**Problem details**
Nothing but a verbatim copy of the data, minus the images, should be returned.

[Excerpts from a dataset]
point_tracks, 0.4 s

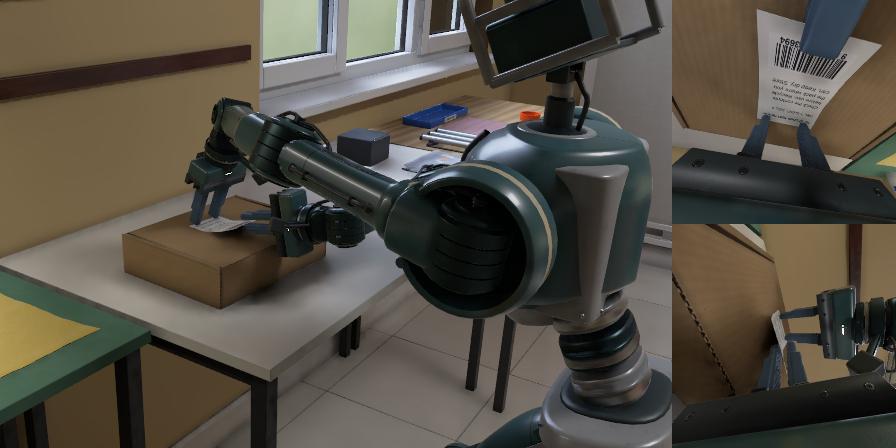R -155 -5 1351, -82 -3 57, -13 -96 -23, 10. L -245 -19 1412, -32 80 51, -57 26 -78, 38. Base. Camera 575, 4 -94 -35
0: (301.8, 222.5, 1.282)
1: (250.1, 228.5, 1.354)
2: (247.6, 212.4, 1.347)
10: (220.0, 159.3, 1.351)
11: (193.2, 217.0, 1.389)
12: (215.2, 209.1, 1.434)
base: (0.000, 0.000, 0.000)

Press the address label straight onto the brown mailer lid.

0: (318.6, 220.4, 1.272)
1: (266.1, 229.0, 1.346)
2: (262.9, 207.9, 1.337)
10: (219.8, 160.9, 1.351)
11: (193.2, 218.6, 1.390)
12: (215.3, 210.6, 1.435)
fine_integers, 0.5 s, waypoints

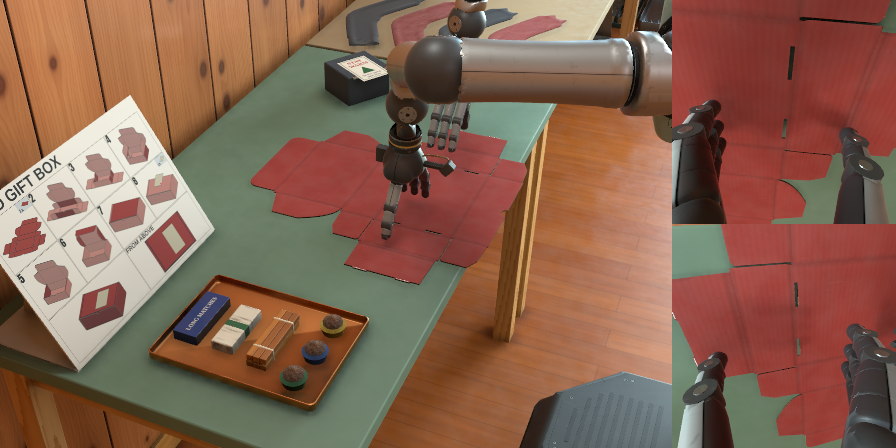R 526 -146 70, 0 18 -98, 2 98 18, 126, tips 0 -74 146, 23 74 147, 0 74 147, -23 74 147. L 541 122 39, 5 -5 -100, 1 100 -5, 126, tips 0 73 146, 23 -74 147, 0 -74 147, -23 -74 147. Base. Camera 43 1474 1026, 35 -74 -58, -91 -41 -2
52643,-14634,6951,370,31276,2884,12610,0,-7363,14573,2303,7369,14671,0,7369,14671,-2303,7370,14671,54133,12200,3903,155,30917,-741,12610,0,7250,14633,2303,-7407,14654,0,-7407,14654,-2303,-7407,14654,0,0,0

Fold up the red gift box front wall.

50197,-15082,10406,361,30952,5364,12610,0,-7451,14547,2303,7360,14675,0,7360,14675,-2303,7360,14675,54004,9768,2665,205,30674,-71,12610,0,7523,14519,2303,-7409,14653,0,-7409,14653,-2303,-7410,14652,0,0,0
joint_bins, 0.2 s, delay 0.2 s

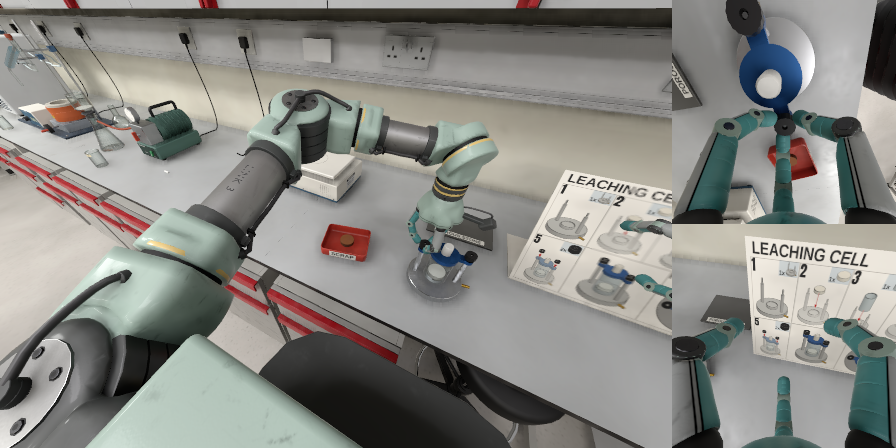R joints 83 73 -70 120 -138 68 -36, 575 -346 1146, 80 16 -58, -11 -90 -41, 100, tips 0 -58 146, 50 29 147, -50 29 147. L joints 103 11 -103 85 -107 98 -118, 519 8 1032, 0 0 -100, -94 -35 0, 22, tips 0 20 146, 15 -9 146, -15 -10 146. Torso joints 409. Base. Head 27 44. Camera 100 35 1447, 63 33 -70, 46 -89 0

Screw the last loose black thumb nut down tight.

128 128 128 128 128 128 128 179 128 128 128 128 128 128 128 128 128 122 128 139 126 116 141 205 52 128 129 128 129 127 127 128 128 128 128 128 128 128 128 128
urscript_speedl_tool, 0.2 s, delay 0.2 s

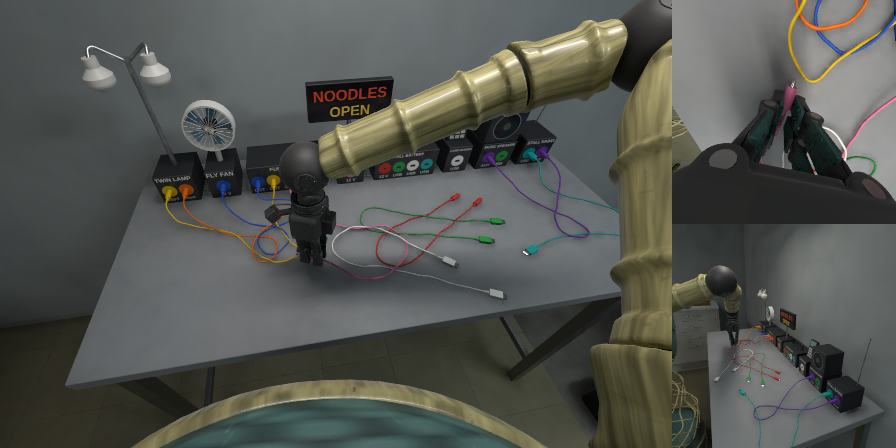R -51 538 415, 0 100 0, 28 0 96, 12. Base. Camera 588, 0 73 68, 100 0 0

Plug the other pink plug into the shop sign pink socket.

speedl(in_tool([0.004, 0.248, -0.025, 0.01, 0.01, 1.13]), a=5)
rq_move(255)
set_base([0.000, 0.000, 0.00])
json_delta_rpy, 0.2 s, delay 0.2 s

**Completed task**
point_tracks, 0.4 s

R -155 -5 1351, -82 -3 57, -13 -96 -23, 10. L -245 -19 1412, -32 80 51, -57 26 -78, 38. Base. Camera 575, 4 -94 -35
0: (301.8, 222.5, 1.282)
1: (250.1, 228.5, 1.354)
2: (247.6, 212.4, 1.347)
10: (220.0, 159.3, 1.351)
11: (193.2, 217.0, 1.389)
12: (215.2, 209.1, 1.434)
base: (0.000, 0.000, 0.000)

Press the address label straight onto the brown mailer lid.

0: (318.6, 220.4, 1.272)
1: (266.1, 229.0, 1.346)
2: (262.9, 207.9, 1.337)
10: (219.8, 160.9, 1.351)
11: (193.2, 218.6, 1.390)
12: (215.3, 210.6, 1.435)
fine_integers, 0.5 s, waypoints

R 526 -146 70, 0 18 -98, 2 98 18, 126, tips 0 -74 146, 23 74 147, 0 74 147, -23 74 147. L 541 122 39, 5 -5 -100, 1 100 -5, 126, tips 0 73 146, 23 -74 147, 0 -74 147, -23 -74 147. Base. Camera 43 1474 1026, 35 -74 -58, -91 -41 -2
52643,-14634,6951,370,31276,2884,12610,0,-7363,14573,2303,7369,14671,0,7369,14671,-2303,7370,14671,54133,12200,3903,155,30917,-741,12610,0,7250,14633,2303,-7407,14654,0,-7407,14654,-2303,-7407,14654,0,0,0

Fold up the red gift box front wall.

50197,-15082,10406,361,30952,5364,12610,0,-7451,14547,2303,7360,14675,0,7360,14675,-2303,7360,14675,54004,9768,2665,205,30674,-71,12610,0,7523,14519,2303,-7409,14653,0,-7409,14653,-2303,-7410,14652,0,0,0
joint_bins, 0.2 s, delay 0.2 s

R joints 83 73 -70 120 -138 68 -36, 575 -346 1146, 80 16 -58, -11 -90 -41, 100, tips 0 -58 146, 50 29 147, -50 29 147. L joints 103 11 -103 85 -107 98 -118, 519 8 1032, 0 0 -100, -94 -35 0, 22, tips 0 20 146, 15 -9 146, -15 -10 146. Torso joints 409. Base. Head 27 44. Camera 100 35 1447, 63 33 -70, 46 -89 0

Screw the last loose black thumb nut down tight.

128 128 128 128 128 128 128 179 128 128 128 128 128 128 128 128 128 122 128 139 126 116 141 205 52 128 129 128 129 127 127 128 128 128 128 128 128 128 128 128
urscript_speedl_tool, 0.2 s, delay 0.2 s

R -51 538 415, 0 100 0, 28 0 96, 12. Base. Camera 588, 0 73 68, 100 0 0

Plug the other pink plug into the shop sign pink socket.

speedl(in_tool([0.004, 0.248, -0.025, 0.01, 0.01, 1.13]), a=5)
rq_move(255)
set_base([0.000, 0.000, 0.00])
json_delta_rpy, 0.2 s, delay 0.2 s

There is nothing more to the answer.